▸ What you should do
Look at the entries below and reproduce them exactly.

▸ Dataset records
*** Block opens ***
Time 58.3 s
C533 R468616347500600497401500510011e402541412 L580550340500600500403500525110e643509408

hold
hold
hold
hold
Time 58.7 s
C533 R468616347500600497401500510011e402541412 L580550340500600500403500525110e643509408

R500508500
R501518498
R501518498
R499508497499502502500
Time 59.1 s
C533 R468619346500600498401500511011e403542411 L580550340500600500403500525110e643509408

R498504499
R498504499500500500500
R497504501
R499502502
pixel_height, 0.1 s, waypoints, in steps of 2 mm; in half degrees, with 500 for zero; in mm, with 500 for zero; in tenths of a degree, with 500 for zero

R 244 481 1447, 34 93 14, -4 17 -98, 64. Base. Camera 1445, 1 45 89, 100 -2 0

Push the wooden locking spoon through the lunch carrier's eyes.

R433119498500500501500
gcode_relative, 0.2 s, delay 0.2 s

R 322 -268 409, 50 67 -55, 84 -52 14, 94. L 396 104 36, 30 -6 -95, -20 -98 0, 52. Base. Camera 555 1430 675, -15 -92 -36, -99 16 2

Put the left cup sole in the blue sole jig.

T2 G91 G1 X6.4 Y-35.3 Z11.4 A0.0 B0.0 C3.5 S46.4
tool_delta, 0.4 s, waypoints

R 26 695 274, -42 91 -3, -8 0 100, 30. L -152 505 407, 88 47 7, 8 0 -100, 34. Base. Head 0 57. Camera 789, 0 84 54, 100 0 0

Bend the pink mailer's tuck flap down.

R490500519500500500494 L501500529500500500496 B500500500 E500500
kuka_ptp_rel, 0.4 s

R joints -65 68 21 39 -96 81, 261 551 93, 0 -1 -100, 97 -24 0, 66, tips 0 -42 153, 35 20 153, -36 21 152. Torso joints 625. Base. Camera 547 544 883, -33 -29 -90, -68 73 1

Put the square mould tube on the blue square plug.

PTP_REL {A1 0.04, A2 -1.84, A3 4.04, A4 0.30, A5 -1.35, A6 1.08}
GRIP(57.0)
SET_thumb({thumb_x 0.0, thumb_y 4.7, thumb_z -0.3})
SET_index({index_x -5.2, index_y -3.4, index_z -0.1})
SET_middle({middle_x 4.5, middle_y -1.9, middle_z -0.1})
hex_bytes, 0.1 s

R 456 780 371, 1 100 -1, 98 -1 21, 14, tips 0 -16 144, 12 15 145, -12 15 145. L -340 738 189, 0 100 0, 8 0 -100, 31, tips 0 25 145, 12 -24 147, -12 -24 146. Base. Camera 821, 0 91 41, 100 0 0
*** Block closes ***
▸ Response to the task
Time 58.3 s
C533 R468616347500600497401500510011e402541412 L580550340500600500403500525110e643509408

hold
hold
hold
hold
Time 58.7 s
C533 R468616347500600497401500510011e402541412 L580550340500600500403500525110e643509408

R500508500
R501518498
R501518498
R499508497499502502500
Time 59.1 s
C533 R468619346500600498401500511011e403542411 L580550340500600500403500525110e643509408

R498504499
R498504499500500500500
R497504501
R499502502
pixel_height, 0.1 s, waypoints, in steps of 2 mm; in half degrees, with 500 for zero; in mm, with 500 for zero; in tenths of a degree, with 500 for zero

R 244 481 1447, 34 93 14, -4 17 -98, 64. Base. Camera 1445, 1 45 89, 100 -2 0

Push the wooden locking spoon through the lunch carrier's eyes.

R433119498500500501500
gcode_relative, 0.2 s, delay 0.2 s

R 322 -268 409, 50 67 -55, 84 -52 14, 94. L 396 104 36, 30 -6 -95, -20 -98 0, 52. Base. Camera 555 1430 675, -15 -92 -36, -99 16 2

Put the left cup sole in the blue sole jig.

T2 G91 G1 X6.4 Y-35.3 Z11.4 A0.0 B0.0 C3.5 S46.4
tool_delta, 0.4 s, waypoints

R 26 695 274, -42 91 -3, -8 0 100, 30. L -152 505 407, 88 47 7, 8 0 -100, 34. Base. Head 0 57. Camera 789, 0 84 54, 100 0 0

Bend the pink mailer's tuck flap down.

R490500519500500500494 L501500529500500500496 B500500500 E500500
kuka_ptp_rel, 0.4 s

R joints -65 68 21 39 -96 81, 261 551 93, 0 -1 -100, 97 -24 0, 66, tips 0 -42 153, 35 20 153, -36 21 152. Torso joints 625. Base. Camera 547 544 883, -33 -29 -90, -68 73 1

Put the square mould tube on the blue square plug.

PTP_REL {A1 0.04, A2 -1.84, A3 4.04, A4 0.30, A5 -1.35, A6 1.08}
GRIP(57.0)
SET_thumb({thumb_x 0.0, thumb_y 4.7, thumb_z -0.3})
SET_index({index_x -5.2, index_y -3.4, index_z -0.1})
SET_middle({middle_x 4.5, middle_y -1.9, middle_z -0.1})
hex_bytes, 0.1 s

R 456 780 371, 1 100 -1, 98 -1 21, 14, tips 0 -16 144, 12 15 145, -12 15 145. L -340 738 189, 0 100 0, 8 0 -100, 31, tips 0 25 145, 12 -24 147, -12 -24 146. Base. Camera 821, 0 91 41, 100 0 0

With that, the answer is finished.